I see a number of flaws in this argument:

  • Culturally conservative, working class white voters are an ever-shrinking portion of the electorate, and Democrats no longer need that block to win elections. Chris Bowers has written extensively on the creation of the new demographic coalition Obama assembled, and notes that this coalition will only grow stronger as younger, more diverse voters come of age.
  • Social conservatism is not a voting issue for minority voters, and it is repugnant to many younger voters, who make up an increasingly large share of non-white voters. Fully 40% of Millennials identify with one or another ethnic minority group. On social issues, like Prop 8, cited by Tidwell, they were the only age group to vote against the proposition. If the Republican Party becomes more conservative in order to appeal to older working class whites, they will only succeed in further alienating the next generation, who are disproportionately of color and socially progressive.
  • Even among younger evangelical white voters, who would presumably replace the older white working voters on the older end of the electorate, social issues like choice and LGBT rights are neither the top priority nor are younger religious whites likely to hold similar views to their parents on those issue. In fact, white evangelical youth are increasingly receptive to progressive ideas.
  • The GOP will never win Latino voters - especially younger Latinos - while they continue to oppose humane comprehensive immigration reform. John McCain was the standard bearer for such reform in the Republican Party. It's not clear to me how the GOP will win back Latinos - particularly younger Latinos needed to build a long-term voting block - by rejecting McCain's philosophies on immigration and spotlighting anti-choice and anti-LGBT messages.

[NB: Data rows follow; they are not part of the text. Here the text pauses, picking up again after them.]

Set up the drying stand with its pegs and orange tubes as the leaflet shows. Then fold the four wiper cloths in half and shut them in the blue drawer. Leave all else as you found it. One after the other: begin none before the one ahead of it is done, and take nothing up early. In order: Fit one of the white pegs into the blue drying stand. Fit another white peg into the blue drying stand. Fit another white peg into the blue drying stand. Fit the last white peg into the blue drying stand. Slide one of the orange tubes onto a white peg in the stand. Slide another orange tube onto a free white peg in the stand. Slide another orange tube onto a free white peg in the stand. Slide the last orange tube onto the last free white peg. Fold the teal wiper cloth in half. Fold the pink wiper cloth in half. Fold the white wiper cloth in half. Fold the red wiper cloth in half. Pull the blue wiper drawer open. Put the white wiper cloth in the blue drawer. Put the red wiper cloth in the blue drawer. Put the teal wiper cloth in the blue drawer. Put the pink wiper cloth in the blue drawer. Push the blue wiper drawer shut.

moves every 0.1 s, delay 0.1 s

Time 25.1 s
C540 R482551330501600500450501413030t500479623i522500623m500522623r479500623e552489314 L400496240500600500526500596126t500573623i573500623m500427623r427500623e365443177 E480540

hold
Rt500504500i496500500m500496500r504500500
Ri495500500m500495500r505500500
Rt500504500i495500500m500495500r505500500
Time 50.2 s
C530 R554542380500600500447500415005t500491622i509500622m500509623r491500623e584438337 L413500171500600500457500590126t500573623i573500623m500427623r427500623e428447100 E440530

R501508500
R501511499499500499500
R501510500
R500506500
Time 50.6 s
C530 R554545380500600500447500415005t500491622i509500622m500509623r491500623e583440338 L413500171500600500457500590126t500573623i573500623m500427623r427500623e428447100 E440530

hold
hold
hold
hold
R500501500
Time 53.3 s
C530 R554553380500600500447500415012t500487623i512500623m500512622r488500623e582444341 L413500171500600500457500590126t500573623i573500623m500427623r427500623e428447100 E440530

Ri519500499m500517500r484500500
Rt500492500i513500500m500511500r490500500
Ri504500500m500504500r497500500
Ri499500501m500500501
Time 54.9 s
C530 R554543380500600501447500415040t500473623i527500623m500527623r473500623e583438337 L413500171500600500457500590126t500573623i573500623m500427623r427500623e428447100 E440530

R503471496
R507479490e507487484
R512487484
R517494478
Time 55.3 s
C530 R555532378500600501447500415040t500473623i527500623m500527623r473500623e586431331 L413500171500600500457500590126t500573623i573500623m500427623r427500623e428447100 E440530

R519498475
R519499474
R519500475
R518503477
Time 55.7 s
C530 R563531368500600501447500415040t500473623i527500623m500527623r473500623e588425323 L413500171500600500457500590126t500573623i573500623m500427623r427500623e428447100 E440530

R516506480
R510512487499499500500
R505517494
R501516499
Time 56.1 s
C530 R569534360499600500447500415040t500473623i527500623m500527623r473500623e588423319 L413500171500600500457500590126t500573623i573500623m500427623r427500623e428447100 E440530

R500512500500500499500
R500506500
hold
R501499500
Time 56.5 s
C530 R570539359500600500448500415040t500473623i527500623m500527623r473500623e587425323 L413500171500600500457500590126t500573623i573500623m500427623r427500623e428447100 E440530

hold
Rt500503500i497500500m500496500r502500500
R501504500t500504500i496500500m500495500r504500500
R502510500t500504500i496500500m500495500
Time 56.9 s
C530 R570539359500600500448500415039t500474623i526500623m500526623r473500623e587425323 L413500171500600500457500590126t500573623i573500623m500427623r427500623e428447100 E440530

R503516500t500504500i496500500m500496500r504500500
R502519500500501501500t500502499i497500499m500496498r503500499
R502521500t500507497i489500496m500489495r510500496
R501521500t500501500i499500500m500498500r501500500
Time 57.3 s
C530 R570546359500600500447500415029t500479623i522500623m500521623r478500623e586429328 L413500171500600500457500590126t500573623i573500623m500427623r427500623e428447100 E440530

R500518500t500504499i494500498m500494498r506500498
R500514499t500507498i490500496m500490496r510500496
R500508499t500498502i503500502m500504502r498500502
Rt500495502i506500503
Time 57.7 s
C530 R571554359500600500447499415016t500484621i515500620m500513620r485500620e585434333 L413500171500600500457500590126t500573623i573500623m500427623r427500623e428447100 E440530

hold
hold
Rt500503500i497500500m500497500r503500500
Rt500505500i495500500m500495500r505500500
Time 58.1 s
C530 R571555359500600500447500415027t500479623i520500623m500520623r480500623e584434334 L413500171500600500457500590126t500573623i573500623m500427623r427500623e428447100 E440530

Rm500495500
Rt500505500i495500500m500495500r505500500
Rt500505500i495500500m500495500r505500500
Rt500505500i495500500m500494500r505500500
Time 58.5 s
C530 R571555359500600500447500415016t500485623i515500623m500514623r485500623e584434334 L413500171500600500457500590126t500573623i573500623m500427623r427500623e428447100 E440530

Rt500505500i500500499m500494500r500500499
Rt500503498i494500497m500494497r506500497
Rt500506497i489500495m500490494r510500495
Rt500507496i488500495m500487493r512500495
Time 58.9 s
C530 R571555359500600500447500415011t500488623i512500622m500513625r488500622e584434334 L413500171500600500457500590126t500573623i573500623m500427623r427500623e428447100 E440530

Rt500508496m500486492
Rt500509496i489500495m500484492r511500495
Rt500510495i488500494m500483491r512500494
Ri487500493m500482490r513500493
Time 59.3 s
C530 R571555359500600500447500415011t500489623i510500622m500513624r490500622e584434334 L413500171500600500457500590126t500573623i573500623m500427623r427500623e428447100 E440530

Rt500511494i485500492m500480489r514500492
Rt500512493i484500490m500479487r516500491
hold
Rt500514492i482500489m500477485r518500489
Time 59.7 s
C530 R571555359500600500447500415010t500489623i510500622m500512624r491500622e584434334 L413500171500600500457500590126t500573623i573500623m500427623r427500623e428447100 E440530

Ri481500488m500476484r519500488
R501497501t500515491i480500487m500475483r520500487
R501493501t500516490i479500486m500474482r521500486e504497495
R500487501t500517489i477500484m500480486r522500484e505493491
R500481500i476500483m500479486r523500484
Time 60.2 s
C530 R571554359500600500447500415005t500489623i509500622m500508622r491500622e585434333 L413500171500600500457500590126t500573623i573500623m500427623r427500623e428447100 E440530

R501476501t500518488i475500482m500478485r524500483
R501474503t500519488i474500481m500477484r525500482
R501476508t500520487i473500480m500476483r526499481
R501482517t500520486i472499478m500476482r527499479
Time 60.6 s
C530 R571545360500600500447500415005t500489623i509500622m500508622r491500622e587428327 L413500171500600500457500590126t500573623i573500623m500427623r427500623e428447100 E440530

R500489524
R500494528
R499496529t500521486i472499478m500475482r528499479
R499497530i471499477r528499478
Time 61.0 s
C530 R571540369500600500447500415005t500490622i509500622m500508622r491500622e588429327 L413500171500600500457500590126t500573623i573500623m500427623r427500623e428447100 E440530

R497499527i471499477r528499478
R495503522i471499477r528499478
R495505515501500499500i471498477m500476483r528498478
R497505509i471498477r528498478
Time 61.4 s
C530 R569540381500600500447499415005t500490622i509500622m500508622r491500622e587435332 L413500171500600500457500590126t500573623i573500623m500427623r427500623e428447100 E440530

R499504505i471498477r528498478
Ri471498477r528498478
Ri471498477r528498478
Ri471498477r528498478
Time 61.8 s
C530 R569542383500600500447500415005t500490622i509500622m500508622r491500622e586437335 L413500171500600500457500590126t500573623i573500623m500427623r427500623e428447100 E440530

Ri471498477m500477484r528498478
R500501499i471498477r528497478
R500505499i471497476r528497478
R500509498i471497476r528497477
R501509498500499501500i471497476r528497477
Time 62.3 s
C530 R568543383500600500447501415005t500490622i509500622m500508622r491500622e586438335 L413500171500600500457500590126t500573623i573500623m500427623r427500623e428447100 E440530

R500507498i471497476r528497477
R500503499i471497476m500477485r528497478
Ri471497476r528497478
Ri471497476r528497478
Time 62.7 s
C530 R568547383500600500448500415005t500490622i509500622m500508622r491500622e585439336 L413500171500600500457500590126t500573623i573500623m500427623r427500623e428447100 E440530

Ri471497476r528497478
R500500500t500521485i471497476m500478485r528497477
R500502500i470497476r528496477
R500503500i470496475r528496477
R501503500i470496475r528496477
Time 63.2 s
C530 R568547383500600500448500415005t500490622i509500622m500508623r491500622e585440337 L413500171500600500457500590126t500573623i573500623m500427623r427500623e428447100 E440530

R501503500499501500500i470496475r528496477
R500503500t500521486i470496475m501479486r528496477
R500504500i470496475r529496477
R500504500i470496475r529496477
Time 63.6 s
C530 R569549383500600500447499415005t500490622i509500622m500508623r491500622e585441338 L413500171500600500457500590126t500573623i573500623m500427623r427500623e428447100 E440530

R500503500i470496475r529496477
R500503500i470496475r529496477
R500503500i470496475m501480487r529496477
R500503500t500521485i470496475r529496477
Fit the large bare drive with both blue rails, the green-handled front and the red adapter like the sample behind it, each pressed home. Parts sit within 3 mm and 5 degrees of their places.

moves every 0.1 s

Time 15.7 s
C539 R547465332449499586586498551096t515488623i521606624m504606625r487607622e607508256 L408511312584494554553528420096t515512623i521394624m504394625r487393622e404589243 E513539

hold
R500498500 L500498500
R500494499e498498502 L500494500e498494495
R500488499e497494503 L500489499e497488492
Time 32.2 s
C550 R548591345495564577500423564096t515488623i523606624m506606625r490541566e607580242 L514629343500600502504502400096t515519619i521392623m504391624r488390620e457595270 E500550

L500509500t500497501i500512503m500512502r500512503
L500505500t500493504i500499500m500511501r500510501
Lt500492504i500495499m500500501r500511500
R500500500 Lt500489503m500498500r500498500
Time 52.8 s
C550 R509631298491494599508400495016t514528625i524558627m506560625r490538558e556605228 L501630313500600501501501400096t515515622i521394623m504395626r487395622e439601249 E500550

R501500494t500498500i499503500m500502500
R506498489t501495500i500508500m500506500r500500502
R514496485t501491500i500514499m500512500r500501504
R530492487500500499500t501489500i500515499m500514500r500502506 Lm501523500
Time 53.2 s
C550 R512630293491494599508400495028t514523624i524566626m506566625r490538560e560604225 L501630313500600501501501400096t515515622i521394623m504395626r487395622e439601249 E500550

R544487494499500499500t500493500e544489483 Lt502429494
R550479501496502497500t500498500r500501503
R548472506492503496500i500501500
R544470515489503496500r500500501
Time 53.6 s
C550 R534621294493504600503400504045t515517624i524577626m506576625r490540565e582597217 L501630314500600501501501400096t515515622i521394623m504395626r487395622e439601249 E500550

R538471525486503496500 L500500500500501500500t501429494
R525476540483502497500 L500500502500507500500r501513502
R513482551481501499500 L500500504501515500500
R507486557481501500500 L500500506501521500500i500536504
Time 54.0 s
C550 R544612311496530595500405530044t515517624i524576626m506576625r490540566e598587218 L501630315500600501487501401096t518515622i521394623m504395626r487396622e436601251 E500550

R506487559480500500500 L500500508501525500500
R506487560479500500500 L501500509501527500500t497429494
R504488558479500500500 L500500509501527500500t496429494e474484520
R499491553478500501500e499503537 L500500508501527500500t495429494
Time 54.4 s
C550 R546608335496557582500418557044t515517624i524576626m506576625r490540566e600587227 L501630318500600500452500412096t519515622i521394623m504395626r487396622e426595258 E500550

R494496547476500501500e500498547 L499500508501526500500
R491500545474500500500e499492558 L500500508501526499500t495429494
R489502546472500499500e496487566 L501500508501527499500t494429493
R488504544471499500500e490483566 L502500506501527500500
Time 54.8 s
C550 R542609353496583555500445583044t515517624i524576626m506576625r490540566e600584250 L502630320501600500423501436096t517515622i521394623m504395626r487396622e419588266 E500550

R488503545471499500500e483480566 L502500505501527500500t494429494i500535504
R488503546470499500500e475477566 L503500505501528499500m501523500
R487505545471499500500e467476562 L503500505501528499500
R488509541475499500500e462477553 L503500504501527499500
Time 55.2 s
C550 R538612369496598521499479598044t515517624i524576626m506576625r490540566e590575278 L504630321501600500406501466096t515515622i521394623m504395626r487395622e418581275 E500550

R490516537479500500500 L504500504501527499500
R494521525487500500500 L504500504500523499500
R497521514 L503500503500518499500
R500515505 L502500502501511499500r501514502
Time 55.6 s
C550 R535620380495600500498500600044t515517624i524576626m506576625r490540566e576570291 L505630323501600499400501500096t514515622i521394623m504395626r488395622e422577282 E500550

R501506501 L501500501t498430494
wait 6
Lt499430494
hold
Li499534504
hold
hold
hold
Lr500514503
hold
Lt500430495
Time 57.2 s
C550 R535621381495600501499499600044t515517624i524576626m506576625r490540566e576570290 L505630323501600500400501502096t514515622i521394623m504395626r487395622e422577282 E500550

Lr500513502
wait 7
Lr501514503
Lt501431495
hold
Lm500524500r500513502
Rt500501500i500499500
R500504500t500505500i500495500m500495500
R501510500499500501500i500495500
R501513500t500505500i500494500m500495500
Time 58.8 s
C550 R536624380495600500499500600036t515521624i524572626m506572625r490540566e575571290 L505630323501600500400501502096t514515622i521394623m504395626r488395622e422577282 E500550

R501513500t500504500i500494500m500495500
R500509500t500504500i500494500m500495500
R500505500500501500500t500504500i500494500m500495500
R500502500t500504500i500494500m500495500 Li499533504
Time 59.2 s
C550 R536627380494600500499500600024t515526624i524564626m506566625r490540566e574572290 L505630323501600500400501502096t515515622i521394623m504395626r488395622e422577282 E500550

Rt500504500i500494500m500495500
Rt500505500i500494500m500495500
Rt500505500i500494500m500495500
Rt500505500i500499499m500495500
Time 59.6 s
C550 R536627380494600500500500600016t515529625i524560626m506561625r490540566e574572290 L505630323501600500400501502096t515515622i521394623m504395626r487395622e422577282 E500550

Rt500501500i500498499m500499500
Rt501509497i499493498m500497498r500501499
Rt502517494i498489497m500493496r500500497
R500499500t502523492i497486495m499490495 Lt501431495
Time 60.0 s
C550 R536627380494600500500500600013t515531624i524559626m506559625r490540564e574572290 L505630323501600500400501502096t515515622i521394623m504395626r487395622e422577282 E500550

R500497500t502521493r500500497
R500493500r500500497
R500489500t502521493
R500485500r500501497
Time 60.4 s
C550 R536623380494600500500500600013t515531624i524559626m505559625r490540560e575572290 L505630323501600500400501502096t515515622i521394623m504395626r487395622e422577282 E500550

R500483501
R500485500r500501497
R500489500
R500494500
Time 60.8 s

The number of Millennials moving into the electorate is staggering: upwards of 80 - 100 million depending on how you set the boundaries. In 2008, they made up 18% of the electorate and broke 2 - 1 in favor of Democrats. As Millennials get older, they will vote in higher and higher numbers and occupy a larger and larger portion of the electorate. By 2016, they may account for 30% of the eligible electorate.

Do the math and the answer is simple: the GOP cannot climb out of its demographic hole by running to the right. The only way out will be to adapt to the current political environment and accept a wide range of progressive stances not just on social, but on economic, environmental, and foreign policy issues. If the GOP is to have a future, it's going to need to run to the left, not the right.